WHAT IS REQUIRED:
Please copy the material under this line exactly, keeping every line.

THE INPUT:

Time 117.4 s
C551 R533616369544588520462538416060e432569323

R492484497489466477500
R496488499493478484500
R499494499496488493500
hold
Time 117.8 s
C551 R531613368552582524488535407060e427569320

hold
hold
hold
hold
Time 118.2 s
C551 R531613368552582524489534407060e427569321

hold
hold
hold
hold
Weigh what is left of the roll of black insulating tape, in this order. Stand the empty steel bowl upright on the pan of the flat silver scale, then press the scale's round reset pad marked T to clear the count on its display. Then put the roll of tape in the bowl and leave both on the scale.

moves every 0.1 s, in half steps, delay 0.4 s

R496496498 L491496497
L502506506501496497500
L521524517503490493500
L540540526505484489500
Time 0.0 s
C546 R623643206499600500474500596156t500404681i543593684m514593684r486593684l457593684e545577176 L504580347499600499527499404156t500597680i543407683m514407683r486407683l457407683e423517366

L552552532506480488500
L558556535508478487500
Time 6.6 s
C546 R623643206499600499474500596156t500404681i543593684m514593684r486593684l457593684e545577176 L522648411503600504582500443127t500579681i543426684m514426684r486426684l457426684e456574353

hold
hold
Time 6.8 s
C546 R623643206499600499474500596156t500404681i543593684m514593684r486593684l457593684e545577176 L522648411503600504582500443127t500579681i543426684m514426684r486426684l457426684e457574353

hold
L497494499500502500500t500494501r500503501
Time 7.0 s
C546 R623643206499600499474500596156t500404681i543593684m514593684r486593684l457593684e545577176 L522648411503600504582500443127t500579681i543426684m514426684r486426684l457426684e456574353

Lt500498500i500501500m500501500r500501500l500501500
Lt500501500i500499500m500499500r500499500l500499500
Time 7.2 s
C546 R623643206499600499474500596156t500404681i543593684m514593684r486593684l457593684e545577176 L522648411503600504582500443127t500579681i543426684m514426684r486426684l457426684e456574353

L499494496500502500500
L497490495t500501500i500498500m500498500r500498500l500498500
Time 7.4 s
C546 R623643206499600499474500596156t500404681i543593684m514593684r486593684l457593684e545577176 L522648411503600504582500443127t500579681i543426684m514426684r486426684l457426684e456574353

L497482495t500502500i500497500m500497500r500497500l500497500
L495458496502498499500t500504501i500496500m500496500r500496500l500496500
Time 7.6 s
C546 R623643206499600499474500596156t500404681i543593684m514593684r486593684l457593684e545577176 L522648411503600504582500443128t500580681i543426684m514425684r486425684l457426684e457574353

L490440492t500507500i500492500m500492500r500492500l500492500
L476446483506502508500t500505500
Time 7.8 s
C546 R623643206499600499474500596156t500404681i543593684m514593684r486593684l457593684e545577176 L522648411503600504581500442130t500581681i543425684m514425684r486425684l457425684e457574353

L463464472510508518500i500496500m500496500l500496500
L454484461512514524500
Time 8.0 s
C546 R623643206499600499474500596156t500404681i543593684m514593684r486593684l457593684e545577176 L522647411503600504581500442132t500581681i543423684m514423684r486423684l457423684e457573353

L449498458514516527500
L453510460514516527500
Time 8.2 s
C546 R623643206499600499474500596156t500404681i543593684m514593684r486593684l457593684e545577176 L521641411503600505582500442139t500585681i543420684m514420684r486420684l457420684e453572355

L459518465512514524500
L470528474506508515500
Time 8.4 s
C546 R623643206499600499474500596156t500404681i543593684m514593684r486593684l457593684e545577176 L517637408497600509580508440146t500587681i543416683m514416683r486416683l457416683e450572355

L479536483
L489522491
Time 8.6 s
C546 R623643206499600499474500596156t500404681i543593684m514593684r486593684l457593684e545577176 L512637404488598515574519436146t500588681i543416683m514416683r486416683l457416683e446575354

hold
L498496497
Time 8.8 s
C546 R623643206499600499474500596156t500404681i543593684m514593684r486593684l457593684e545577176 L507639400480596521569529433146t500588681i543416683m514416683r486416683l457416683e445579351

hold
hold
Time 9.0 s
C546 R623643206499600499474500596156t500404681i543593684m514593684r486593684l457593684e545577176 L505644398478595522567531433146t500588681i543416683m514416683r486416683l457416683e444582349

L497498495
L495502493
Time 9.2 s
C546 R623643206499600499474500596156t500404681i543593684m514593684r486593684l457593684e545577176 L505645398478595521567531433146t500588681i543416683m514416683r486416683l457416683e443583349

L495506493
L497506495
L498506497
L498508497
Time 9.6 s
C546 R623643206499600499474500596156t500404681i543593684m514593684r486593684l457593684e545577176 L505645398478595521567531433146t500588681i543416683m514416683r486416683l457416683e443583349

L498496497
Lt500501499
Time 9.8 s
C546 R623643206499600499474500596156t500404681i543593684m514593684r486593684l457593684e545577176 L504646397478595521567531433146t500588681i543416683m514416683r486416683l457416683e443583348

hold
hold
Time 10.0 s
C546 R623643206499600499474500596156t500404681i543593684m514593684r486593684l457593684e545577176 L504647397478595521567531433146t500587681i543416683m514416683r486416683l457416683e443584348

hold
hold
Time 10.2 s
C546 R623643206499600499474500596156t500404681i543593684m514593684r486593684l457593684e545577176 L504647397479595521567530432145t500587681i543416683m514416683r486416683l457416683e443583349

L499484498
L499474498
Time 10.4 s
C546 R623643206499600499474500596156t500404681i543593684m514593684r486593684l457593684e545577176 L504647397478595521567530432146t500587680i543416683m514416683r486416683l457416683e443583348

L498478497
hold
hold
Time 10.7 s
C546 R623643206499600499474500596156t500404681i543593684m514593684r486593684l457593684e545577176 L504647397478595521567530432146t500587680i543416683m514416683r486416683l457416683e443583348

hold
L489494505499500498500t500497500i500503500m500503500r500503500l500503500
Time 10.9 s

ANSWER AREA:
Time 117.4 s
C551 R533616369544588520462538416060e432569323

R492484497489466477500
R496488499493478484500
R499494499496488493500
hold
Time 117.8 s
C551 R531613368552582524488535407060e427569320

hold
hold
hold
hold
Time 118.2 s
C551 R531613368552582524489534407060e427569321

hold
hold
hold
hold
Weigh what is left of the roll of black insulating tape, in this order. Stand the empty steel bowl upright on the pan of the flat silver scale, then press the scale's round reset pad marked T to clear the count on its display. Then put the roll of tape in the bowl and leave both on the scale.

moves every 0.1 s, in half steps, delay 0.4 s

R496496498 L491496497
L502506506501496497500
L521524517503490493500
L540540526505484489500
Time 0.0 s
C546 R623643206499600500474500596156t500404681i543593684m514593684r486593684l457593684e545577176 L504580347499600499527499404156t500597680i543407683m514407683r486407683l457407683e423517366

L552552532506480488500
L558556535508478487500
Time 6.6 s
C546 R623643206499600499474500596156t500404681i543593684m514593684r486593684l457593684e545577176 L522648411503600504582500443127t500579681i543426684m514426684r486426684l457426684e456574353

hold
hold
Time 6.8 s
C546 R623643206499600499474500596156t500404681i543593684m514593684r486593684l457593684e545577176 L522648411503600504582500443127t500579681i543426684m514426684r486426684l457426684e457574353

hold
L497494499500502500500t500494501r500503501
Time 7.0 s
C546 R623643206499600499474500596156t500404681i543593684m514593684r486593684l457593684e545577176 L522648411503600504582500443127t500579681i543426684m514426684r486426684l457426684e456574353

Lt500498500i500501500m500501500r500501500l500501500
Lt500501500i500499500m500499500r500499500l500499500
Time 7.2 s
C546 R623643206499600499474500596156t500404681i543593684m514593684r486593684l457593684e545577176 L522648411503600504582500443127t500579681i543426684m514426684r486426684l457426684e456574353

L499494496500502500500
L497490495t500501500i500498500m500498500r500498500l500498500
Time 7.4 s
C546 R623643206499600499474500596156t500404681i543593684m514593684r486593684l457593684e545577176 L522648411503600504582500443127t500579681i543426684m514426684r486426684l457426684e456574353

L497482495t500502500i500497500m500497500r500497500l500497500
L495458496502498499500t500504501i500496500m500496500r500496500l500496500
Time 7.6 s
C546 R623643206499600499474500596156t500404681i543593684m514593684r486593684l457593684e545577176 L522648411503600504582500443128t500580681i543426684m514425684r486425684l457426684e457574353

L490440492t500507500i500492500m500492500r500492500l500492500
L476446483506502508500t500505500
Time 7.8 s
C546 R623643206499600499474500596156t500404681i543593684m514593684r486593684l457593684e545577176 L522648411503600504581500442130t500581681i543425684m514425684r486425684l457425684e457574353

L463464472510508518500i500496500m500496500l500496500
L454484461512514524500
Time 8.0 s
C546 R623643206499600499474500596156t500404681i543593684m514593684r486593684l457593684e545577176 L522647411503600504581500442132t500581681i543423684m514423684r486423684l457423684e457573353

L449498458514516527500
L453510460514516527500
Time 8.2 s
C546 R623643206499600499474500596156t500404681i543593684m514593684r486593684l457593684e545577176 L521641411503600505582500442139t500585681i543420684m514420684r486420684l457420684e453572355

L459518465512514524500
L470528474506508515500
Time 8.4 s
C546 R623643206499600499474500596156t500404681i543593684m514593684r486593684l457593684e545577176 L517637408497600509580508440146t500587681i543416683m514416683r486416683l457416683e450572355

L479536483
L489522491
Time 8.6 s
C546 R623643206499600499474500596156t500404681i543593684m514593684r486593684l457593684e545577176 L512637404488598515574519436146t500588681i543416683m514416683r486416683l457416683e446575354

hold
L498496497
Time 8.8 s
C546 R623643206499600499474500596156t500404681i543593684m514593684r486593684l457593684e545577176 L507639400480596521569529433146t500588681i543416683m514416683r486416683l457416683e445579351

hold
hold
Time 9.0 s
C546 R623643206499600499474500596156t500404681i543593684m514593684r486593684l457593684e545577176 L505644398478595522567531433146t500588681i543416683m514416683r486416683l457416683e444582349

L497498495
L495502493
Time 9.2 s
C546 R623643206499600499474500596156t500404681i543593684m514593684r486593684l457593684e545577176 L505645398478595521567531433146t500588681i543416683m514416683r486416683l457416683e443583349

L495506493
L497506495
L498506497
L498508497
Time 9.6 s
C546 R623643206499600499474500596156t500404681i543593684m514593684r486593684l457593684e545577176 L505645398478595521567531433146t500588681i543416683m514416683r486416683l457416683e443583349

L498496497
Lt500501499
Time 9.8 s
C546 R623643206499600499474500596156t500404681i543593684m514593684r486593684l457593684e545577176 L504646397478595521567531433146t500588681i543416683m514416683r486416683l457416683e443583348

hold
hold
Time 10.0 s
C546 R623643206499600499474500596156t500404681i543593684m514593684r486593684l457593684e545577176 L504647397478595521567531433146t500587681i543416683m514416683r486416683l457416683e443584348

hold
hold
Time 10.2 s
C546 R623643206499600499474500596156t500404681i543593684m514593684r486593684l457593684e545577176 L504647397479595521567530432145t500587681i543416683m514416683r486416683l457416683e443583349

L499484498
L499474498
Time 10.4 s
C546 R623643206499600499474500596156t500404681i543593684m514593684r486593684l457593684e545577176 L504647397478595521567530432146t500587680i543416683m514416683r486416683l457416683e443583348

L498478497
hold
hold
Time 10.7 s
C546 R623643206499600499474500596156t500404681i543593684m514593684r486593684l457593684e545577176 L504647397478595521567530432146t500587680i543416683m514416683r486416683l457416683e443583348

hold
L489494505499500498500t500497500i500503500m500503500r500503500l500503500
Time 10.9 s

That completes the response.